Search code examples
python-3.xlemmatization

Lemmatization of words using spacy and nltk not giving correct lemma


I want to get the lemmatized words of the words in list given below:

(eg)

words = ['Funnier','Funniest','mightiest','tighter']

When I do spacy,

import spacy
nlp = spacy.load('en')
words = ['Funnier','Funniest','mightiest','tighter','biggify']
doc = spacy.tokens.Doc(nlp.vocab, words=words)
for items in doc:
    print(items.lemma_)

I got the lemmas like:

Funnier
Funniest
mighty
tight 

When I go for nltk WordNetLemmatizer

from nltk.stem import WordNetLemmatizer 
lemmatizer = WordNetLemmatizer() 
words = ['Funnier','Funniest','mightiest','tighter','biggify']
for token in words:
    print(token + ' --> ' +  lemmatizer.lemmatize(token))

I got:

Funnier : Funnier
Funniest : Funniest
mightiest : mightiest
tighter : tighter

Anyone help for this.

Thanks.


Solution

  • Lemmatisation is totally dependent on the part of speech tag that you are using while getting the lemma of the particular word.

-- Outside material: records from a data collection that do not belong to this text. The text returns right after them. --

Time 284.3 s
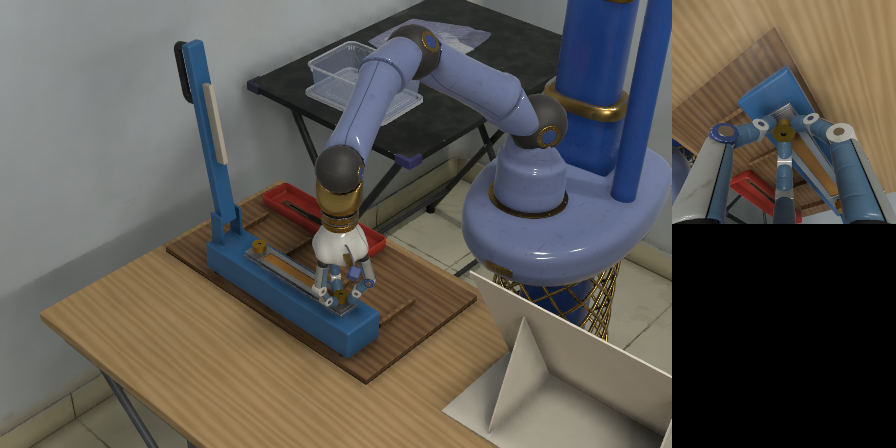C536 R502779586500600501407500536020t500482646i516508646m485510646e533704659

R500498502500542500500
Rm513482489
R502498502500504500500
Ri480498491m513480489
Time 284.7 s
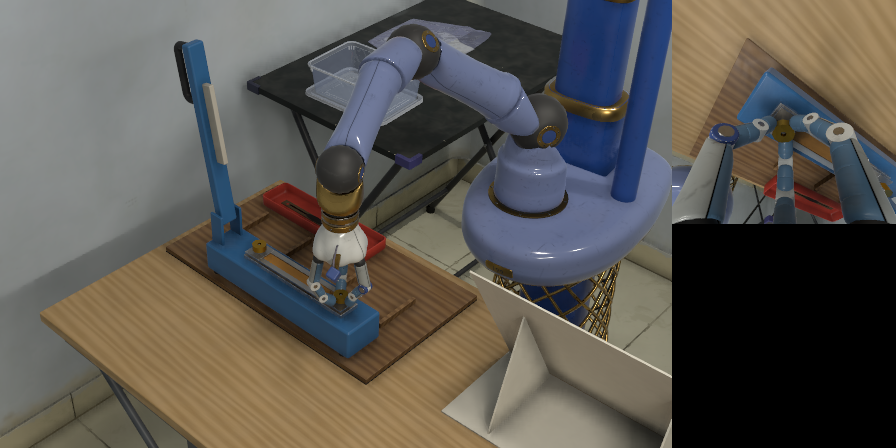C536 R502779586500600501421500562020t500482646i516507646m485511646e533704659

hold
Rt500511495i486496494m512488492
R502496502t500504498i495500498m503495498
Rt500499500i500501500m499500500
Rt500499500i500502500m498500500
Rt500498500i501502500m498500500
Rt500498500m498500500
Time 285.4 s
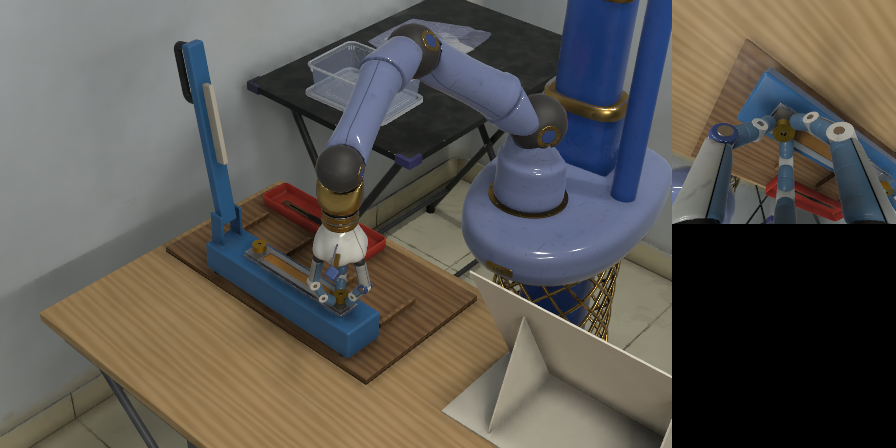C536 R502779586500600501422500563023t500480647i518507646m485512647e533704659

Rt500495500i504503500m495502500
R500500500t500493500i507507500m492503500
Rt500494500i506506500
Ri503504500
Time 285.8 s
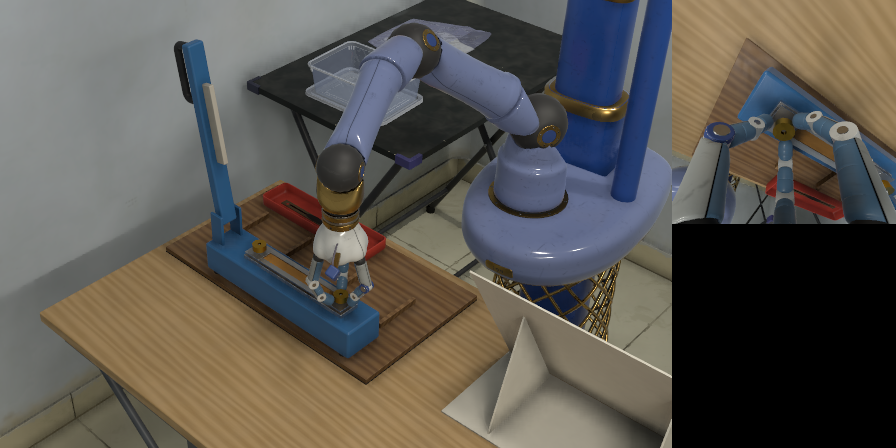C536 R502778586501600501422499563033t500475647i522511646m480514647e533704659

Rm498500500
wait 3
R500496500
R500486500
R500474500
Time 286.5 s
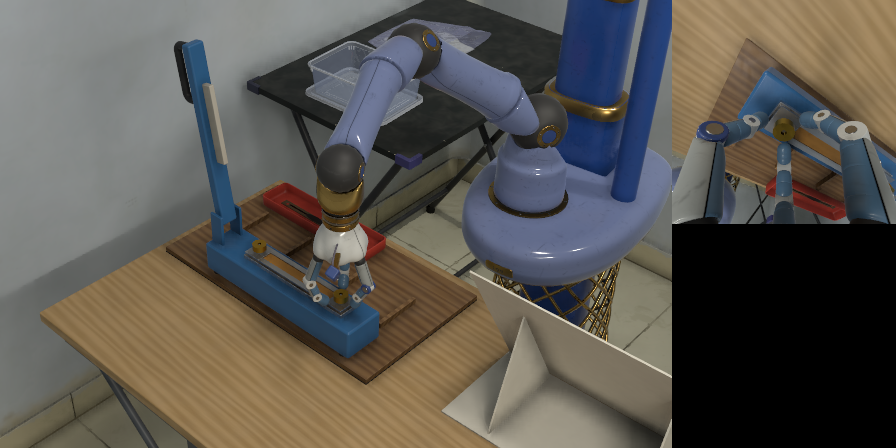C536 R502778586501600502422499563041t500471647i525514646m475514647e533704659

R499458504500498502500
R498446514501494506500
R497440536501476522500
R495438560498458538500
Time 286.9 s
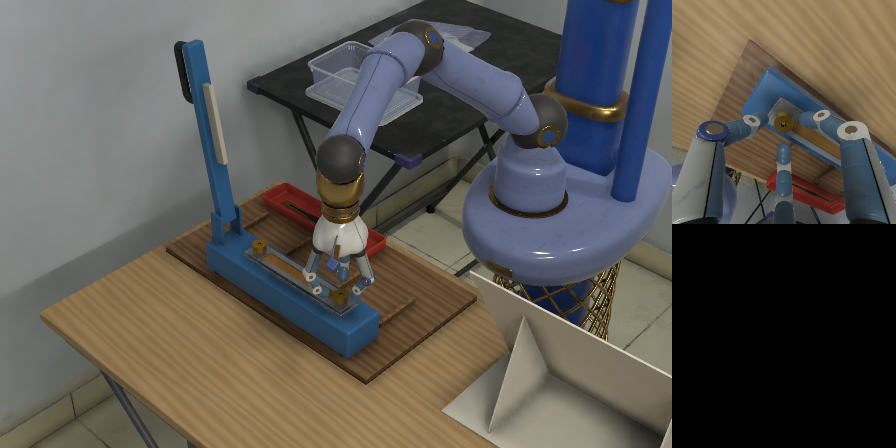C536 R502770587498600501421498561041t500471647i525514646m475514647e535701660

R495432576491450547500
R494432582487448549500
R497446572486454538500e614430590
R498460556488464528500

    # Define the sentence to be lemmatized
    sentence = "The striped bats are hanging on their feet for best"
    
    # Tokenize: Split the sentence into words
    word_list = nltk.word_tokenize(sentence)
    print(word_list)
    #> ['The', 'striped', 'bats', 'are', 'hanging', 'on', 'their', 'feet', 'for', 'best']
    
    # Lemmatize list of words and join
    lemmatized_output = ' '.join([lemmatizer.lemmatize(w) for w in word_list])
    print(lemmatized_output)
    #> The striped bat are hanging on their foot for best
    

    The above code is a simple example of how to use the wordnet lemmatizer on words and sentences.

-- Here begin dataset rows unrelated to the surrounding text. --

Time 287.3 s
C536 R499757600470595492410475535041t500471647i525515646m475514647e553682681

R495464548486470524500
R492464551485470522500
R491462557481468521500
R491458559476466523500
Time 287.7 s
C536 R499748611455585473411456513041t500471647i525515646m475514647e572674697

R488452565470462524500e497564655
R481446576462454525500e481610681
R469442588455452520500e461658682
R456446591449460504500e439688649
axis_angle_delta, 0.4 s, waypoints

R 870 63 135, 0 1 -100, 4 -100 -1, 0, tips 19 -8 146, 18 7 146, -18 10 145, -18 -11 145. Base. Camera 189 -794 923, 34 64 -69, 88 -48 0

    Notice it didn’t do a good job. Because, ‘are’ is not converted to ‘be’ and ‘hanging’ is not converted to ‘hang’ as expected. This can be corrected if we provide the correct ‘part-of-speech’ tag (POS tag) as the second argument to lemmatize().

    Sometimes, the same word can have a multiple lemmas based on the meaning / context.

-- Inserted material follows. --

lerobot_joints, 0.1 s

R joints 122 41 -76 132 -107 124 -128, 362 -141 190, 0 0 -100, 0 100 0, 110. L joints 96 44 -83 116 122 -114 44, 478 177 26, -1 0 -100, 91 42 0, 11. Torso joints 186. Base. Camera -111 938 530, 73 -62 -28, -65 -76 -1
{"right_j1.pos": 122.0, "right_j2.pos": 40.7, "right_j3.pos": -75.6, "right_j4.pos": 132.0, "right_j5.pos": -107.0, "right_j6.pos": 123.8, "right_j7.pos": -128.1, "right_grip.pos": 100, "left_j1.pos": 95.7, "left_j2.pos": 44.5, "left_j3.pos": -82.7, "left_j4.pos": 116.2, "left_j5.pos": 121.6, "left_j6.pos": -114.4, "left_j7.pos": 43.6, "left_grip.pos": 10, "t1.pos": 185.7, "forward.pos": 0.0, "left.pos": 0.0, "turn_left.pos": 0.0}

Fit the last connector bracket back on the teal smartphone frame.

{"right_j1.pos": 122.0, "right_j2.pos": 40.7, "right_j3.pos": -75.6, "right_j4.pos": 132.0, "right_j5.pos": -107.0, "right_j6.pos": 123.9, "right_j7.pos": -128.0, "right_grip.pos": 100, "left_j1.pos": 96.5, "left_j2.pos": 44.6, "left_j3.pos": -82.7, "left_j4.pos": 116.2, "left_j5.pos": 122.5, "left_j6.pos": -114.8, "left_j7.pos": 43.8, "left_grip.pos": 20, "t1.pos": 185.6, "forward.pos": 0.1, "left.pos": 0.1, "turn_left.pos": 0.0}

    print(lemmatizer.lemmatize("stripes", 'v'))  
    #> strip
    
    print(lemmatizer.lemmatize("stripes", 'n'))  
    #> stripe
    

    For the above example(), specify the corresponding pos tag:

    from nltk.stem import WordNetLemmatizer 
    lemmatizer = WordNetLemmatizer() 
    words = ['Funnier','Funniest','mightiest','tighter','biggify']
    for token in words:
        print(token + ' --> ' +  lemmatizer.lemmatize(token, wordnet.ADJ_SAT))